Ausschlaggebend für die Idee für das Projekt "Partnerbesuchsdienst für Migranten" war zum einen die Bereitschaft der Gruppenmitglieder, sich ehrenamtlich betätigen zu wollen, und zum anderen die Aussagen von pflegenden Angehörigen und einigen Klienten im Beratungszentrum für Migrations- und Integrationsfragen, dass sie mit Menschen zu tun haben, die nicht mehr alleine die Wohnung verlassen können und von der Isolation bedroht sind.
Da die Menschen im Alter sich wieder verstärkt auf ihren Wurzeln besinnen, möchten sie auch jemanden haben, die ihre Sprache spricht und auch die gleichen "Wurzeln" hat wie sie selbst.

Ziel:
Menschen die alleine leben und nicht mehr beweglich sind um an den evtl. Gruppenaktivitäten teilzunehmen mit Menschen zusammenbringen, die die gleiche Sprache sprechen und die gleichen Interessen haben wie sie selbst.

Durchführung:
Damit die Besucher und Besucherinnen und Gastgeber und Gastgeberinnen auch von ihrer Interessen her zusammenpassen, wurde ein Fragenkatalog entwickelt.
Jede potenzielle Besucher und Besucherin und jede potenzielle Gastgeber und Gastgeberin wird interviewt, wobei der Fragenkatalog als Leitfaden dient.
Nach Auswertung der Interviews werden die jeweiligen Gemeinsamkeiten nach Sprache, Interessen, Hobbys, Wunsch der Besuchstage usw. herausgefunden.
Zum ersten Treffen wird der Besucher, die Besucherin zum Gastgeber, zur Gastgeberin begleitet.
Die Besucher, die Besucherinnen und die Gastgeber, Gastgeberinnen, werden regelmäßig zu Treffen eingeladen, um zum einen evtl. entstehende Unstimmigkeiten vorzeitig vorzubeugen und zum anderen um das Gefühl zu vermitteln, dass sie ernst genommen werden und nicht allein sind.
Das erste Treffen der Besucherinnen hat am 2.10.2003 stattgefunden.
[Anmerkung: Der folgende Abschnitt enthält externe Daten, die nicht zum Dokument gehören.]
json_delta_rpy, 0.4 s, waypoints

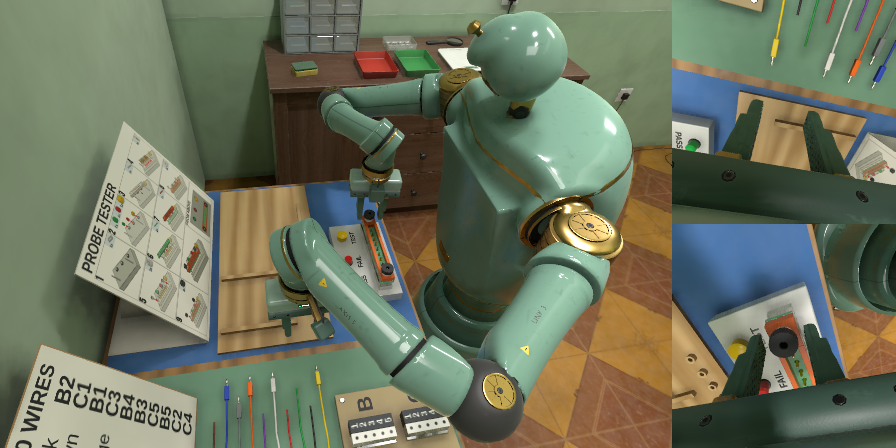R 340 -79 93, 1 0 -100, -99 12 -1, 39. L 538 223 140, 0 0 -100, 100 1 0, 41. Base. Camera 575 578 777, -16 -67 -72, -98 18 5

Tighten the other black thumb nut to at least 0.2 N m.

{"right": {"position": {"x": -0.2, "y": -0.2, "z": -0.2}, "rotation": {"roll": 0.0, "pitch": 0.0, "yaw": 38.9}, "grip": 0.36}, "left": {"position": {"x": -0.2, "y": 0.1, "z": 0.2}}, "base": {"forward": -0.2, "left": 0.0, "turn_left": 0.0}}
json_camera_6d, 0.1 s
Personelle Rahmenbedingungen:

In dem Arbeitsbereich Interkulturelle Seniorenarbeit sind tätig:

  • 1 Leitung mit 25 St. in der Woche
  • 1 Mitarbeiter mit 9,25 St. in der Woche
  • 1 Mitarbeiter mit 8 Stunden in der Woche (Sozialberater aus der Beratungsstelle mit Schwerpunkt Senioren)
  • 16 Ehrenamtliche Gruppen- bzw. Neigungsgruppenleiter und –leiterinnen.


Übertragbarkeit der Einrichtung auf andere Stadtteile:

Inhaltlichen und formalen Voraussetzungen:

  • Eigene Räumlichkeiten
  • Zeitkapazitäten für die einzelnen Gruppen
  • Von Anfang an sich nicht auf eine Nationalitätengruppe konzentrieren: Das Haus sollte nicht die "Handschrift" einer dominanten Gruppe tragen.
  • Ehrenamtliche Gruppenleiter/innen, die die gleiche Sprache sprechen
  • Die Gruppen sind für die inhaltliche Gestaltung selbst verantwortlich
  • Instrumente der Mitsprache und Teilhabe schaffen:
    • Regelmäßige Gruppenleitertreffen
    • Vertrauensvorschuss
    • Die Interessen der Besucher/innen akzeptieren und in die Angebotsplanung mit einnehmen.
    • Die Selbsthilfepotenziale älterer Migranten/innen einbinden

Ich möchte noch zum Schluss anmerken, dass die Arbeit der Einrichtung im Rahmen des EU-Projektes "Entwicklung innovativer Konzepte zur sozialen Integration älterer Migranten/innen" des BaS-Bundesarbeitsgemeinschaft Seniorenbüros unter der Koordination des ISAB-Institut für sozialwissenschaftliche Analysen und Beratung im Jahr 2002 europaweit "als eines von 18 Projekten als besonders vorbildliches und vielversprechendes Beispiel ausgewählt" wurde.